Numerical chromosomal changes and uniparental disomy in pediatric ALL. (A) Frequency of pentasomy/tetrasomy/trisomy affecting each chromosome. For X chromosome, trisomy (105 cases) contains trisosomy X in male pateints (67 cases) and disomy X in female patients (38 cases).

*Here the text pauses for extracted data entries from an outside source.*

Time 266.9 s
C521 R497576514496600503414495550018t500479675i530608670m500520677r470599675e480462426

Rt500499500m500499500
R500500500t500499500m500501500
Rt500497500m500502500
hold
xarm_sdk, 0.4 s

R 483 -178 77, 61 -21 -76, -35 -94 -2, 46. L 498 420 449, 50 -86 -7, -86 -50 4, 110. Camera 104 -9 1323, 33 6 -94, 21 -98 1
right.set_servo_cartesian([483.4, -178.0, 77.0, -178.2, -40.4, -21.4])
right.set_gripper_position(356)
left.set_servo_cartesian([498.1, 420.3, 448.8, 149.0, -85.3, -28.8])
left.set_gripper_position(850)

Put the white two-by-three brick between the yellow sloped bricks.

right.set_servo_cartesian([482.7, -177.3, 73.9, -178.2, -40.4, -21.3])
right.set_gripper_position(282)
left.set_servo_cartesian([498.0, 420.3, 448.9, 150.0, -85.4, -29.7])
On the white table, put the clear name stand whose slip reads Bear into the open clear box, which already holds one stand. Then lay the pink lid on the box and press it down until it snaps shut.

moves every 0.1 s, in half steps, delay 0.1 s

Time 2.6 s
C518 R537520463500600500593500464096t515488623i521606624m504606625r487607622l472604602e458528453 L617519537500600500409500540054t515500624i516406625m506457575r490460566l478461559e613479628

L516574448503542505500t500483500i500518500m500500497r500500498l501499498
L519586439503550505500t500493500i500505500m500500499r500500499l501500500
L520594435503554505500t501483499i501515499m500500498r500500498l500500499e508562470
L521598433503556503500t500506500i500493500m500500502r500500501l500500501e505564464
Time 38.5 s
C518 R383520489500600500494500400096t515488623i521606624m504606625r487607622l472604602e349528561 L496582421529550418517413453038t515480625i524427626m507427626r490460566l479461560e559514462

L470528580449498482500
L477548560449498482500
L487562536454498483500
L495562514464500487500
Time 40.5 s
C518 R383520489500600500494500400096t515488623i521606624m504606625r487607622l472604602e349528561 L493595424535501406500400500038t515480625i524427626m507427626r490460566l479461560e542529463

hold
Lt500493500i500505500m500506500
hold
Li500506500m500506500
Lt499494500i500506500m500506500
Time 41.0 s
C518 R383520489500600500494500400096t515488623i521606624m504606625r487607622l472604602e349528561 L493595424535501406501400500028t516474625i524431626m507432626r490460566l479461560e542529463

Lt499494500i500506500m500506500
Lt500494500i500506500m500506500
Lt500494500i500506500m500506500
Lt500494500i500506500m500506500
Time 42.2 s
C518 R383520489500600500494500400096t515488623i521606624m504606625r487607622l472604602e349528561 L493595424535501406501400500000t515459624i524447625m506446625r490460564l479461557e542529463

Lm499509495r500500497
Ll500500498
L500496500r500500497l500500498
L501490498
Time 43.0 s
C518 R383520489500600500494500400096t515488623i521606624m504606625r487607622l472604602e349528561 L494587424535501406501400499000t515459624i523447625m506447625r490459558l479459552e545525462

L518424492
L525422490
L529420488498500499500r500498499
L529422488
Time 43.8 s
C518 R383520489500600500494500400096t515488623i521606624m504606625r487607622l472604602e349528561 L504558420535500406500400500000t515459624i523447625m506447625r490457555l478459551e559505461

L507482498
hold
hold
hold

All tetrasomy X were female patients. (B) Frequency of uniparental disomy (UPD). Whole: cases with whole chromosome UPD; p arm: cases with UPD of short arm; and q arm: cases with UPD of long arm. Chr: chromosome. UPD involving X chromosome was detected only in female cases. (C) Distribution of whole and partial chromosome UPD in HD and non–HD-ALL. Whole chromosome UPD is frequently detected in HD-ALL. Thirty-four cases with whole chromosome UPD were HD-ALL. Partial UPD is frequently detected in non–HD-ALL. Fifteen of 63 cases with partial UPD were HD-ALL. (D) Frequency of deletion of p16INK4A gene in whole chromosome 9 UPD and 9p UPD. Twenty-three cases showed deletion of p16INK4A, out of a total of 30 cases with 9p UPD. One case had p16INK4A deletion from a total 18 ALL samples with whole chromosome 9 UPD.

Figure 4

Prognostic impact of chromosomes 17 and 18. Absence of a gain of either chromosome 17 (left panel) or chromosome 18 (middle panel) is associated with poor prognosis in patients with HD-ALL; concurrent absence of a gain of both chromosomes 17 and 18 (right panel) is associated with very poor prognosis. Tri/tetra 18 and 17: HD-ALL with trisomy or tetrasomy 18 or 17. Others: HD-ALL without gain of chromosomes 17 and/or 18.